Children of Immigrants Important to Arkansas’s Future Economic Success

Children of immigrants important to Arkansas’s future economic success

Ensuring that children of immigrants have the opportunity to thrive will be key to our state’s economic future, a report released today by Arkansas Advocates for Children and Families (AACF) says.


“Critical Generation: Improving the Lives of Children of Immigrants in Arkansas,” makes the case that the state would be unwise to turn attention away from the needs of this group of children, the fastest-growing population in Arkansas. In fact, were it not for growth in Hispanic children, our state’s child population would have declined from 2000 to 2010.

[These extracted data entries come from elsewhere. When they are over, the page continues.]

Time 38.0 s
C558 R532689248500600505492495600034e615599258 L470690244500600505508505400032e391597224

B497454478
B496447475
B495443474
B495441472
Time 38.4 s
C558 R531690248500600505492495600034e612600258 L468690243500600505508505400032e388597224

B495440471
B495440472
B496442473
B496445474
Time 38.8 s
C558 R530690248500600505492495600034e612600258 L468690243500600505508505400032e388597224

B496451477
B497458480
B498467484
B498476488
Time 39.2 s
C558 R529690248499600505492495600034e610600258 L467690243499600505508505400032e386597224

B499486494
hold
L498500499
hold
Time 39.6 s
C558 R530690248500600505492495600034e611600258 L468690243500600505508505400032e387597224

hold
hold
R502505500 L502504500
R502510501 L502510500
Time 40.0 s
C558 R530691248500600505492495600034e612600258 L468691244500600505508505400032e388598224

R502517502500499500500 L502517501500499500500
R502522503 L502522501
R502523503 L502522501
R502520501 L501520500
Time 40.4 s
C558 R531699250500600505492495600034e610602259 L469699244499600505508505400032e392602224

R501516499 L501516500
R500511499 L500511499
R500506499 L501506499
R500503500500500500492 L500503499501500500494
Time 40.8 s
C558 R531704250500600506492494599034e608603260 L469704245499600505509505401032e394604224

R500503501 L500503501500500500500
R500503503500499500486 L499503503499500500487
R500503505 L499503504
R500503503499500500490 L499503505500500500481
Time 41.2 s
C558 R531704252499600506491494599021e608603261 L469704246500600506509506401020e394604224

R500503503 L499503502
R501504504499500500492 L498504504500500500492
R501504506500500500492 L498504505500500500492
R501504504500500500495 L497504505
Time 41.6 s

The report says children of immigrants in Arkansas are:


  • Mostly U.S. citizens (88 percent) and mostly Hispanic.
  • Since 1990, growing in population at a rate of 440 percent (compared with 15 percent for children of native-born parents).
  • More likely to live in poverty or near poverty.
  • Less likely to be insured.
  • Less likely to be enrolled in the state funded pre-K program, Arkansas Better Chance (ABC), despite family incomes that are more likely to make them eligible.


AACF calls on the state to do more to reach out to immigrant families whose children may be eligible for quality early childhood programs such as ABC pre-K; to extend ARKids First health insurance eligibility to all lawfully residing children; and to pass a state-level DREAM Act that would allow certain undocumented Arkansas high school graduates to attend college at in-state tuition rates.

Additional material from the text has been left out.